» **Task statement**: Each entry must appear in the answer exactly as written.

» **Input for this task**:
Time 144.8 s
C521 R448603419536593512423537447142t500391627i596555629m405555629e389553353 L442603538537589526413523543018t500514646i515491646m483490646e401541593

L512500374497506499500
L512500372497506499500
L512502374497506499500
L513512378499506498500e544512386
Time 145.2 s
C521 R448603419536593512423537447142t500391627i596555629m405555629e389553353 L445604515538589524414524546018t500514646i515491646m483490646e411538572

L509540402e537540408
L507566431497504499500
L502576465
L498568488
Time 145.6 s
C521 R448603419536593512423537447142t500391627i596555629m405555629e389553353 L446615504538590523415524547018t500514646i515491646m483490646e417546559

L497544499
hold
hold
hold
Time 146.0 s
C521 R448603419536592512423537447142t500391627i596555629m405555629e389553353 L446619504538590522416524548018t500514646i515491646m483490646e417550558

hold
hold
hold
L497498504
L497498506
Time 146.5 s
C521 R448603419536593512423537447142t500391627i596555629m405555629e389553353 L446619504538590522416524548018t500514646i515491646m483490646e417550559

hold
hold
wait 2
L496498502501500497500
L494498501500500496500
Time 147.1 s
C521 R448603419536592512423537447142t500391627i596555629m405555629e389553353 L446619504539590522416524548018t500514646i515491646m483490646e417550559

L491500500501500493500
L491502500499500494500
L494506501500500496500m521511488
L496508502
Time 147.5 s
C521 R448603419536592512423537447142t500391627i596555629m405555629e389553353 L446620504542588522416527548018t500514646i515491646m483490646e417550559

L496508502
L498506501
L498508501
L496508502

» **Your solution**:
Time 144.8 s
C521 R448603419536593512423537447142t500391627i596555629m405555629e389553353 L442603538537589526413523543018t500514646i515491646m483490646e401541593

L512500374497506499500
L512500372497506499500
L512502374497506499500
L513512378499506498500e544512386
Time 145.2 s
C521 R448603419536593512423537447142t500391627i596555629m405555629e389553353 L445604515538589524414524546018t500514646i515491646m483490646e411538572

L509540402e537540408
L507566431497504499500
L502576465
L498568488
Time 145.6 s
C521 R448603419536593512423537447142t500391627i596555629m405555629e389553353 L446615504538590523415524547018t500514646i515491646m483490646e417546559

L497544499
hold
hold
hold
Time 146.0 s
C521 R448603419536592512423537447142t500391627i596555629m405555629e389553353 L446619504538590522416524548018t500514646i515491646m483490646e417550558

hold
hold
hold
L497498504
L497498506
Time 146.5 s
C521 R448603419536593512423537447142t500391627i596555629m405555629e389553353 L446619504538590522416524548018t500514646i515491646m483490646e417550559

hold
hold
wait 2
L496498502501500497500
L494498501500500496500
Time 147.1 s
C521 R448603419536592512423537447142t500391627i596555629m405555629e389553353 L446619504539590522416524548018t500514646i515491646m483490646e417550559

L491500500501500493500
L491502500499500494500
L494506501500500496500m521511488
L496508502
Time 147.5 s
C521 R448603419536592512423537447142t500391627i596555629m405555629e389553353 L446620504542588522416527548018t500514646i515491646m483490646e417550559

L496508502
L498506501
L498508501
L496508502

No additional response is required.